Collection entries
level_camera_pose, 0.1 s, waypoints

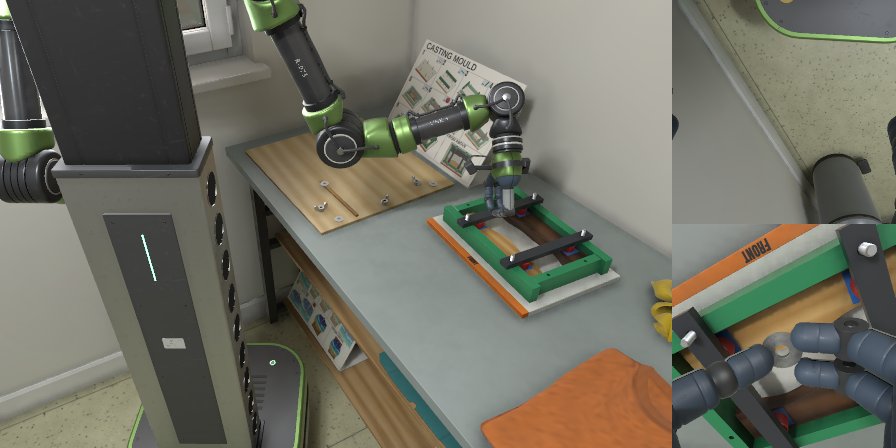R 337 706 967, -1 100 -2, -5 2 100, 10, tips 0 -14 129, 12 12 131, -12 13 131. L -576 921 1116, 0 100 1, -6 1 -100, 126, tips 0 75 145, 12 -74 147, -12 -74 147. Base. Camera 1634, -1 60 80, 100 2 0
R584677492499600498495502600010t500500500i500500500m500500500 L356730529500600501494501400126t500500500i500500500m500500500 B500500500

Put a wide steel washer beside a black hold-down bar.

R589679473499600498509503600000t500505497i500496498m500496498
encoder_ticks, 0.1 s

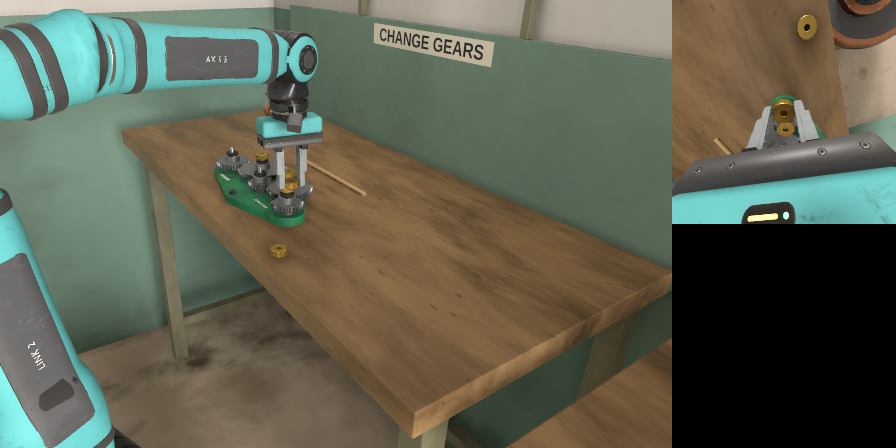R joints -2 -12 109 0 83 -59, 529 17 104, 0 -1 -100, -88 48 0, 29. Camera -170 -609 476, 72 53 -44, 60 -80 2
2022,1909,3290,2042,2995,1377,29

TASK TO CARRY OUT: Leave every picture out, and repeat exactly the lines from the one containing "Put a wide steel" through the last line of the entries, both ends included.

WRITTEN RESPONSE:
Put a wide steel washer beside a black hold-down bar.

R589679473499600498509503600000t500505497i500496498m500496498
encoder_ticks, 0.1 s

R joints -2 -12 109 0 83 -59, 529 17 104, 0 -1 -100, -88 48 0, 29. Camera -170 -609 476, 72 53 -44, 60 -80 2
2022,1909,3290,2042,2995,1377,29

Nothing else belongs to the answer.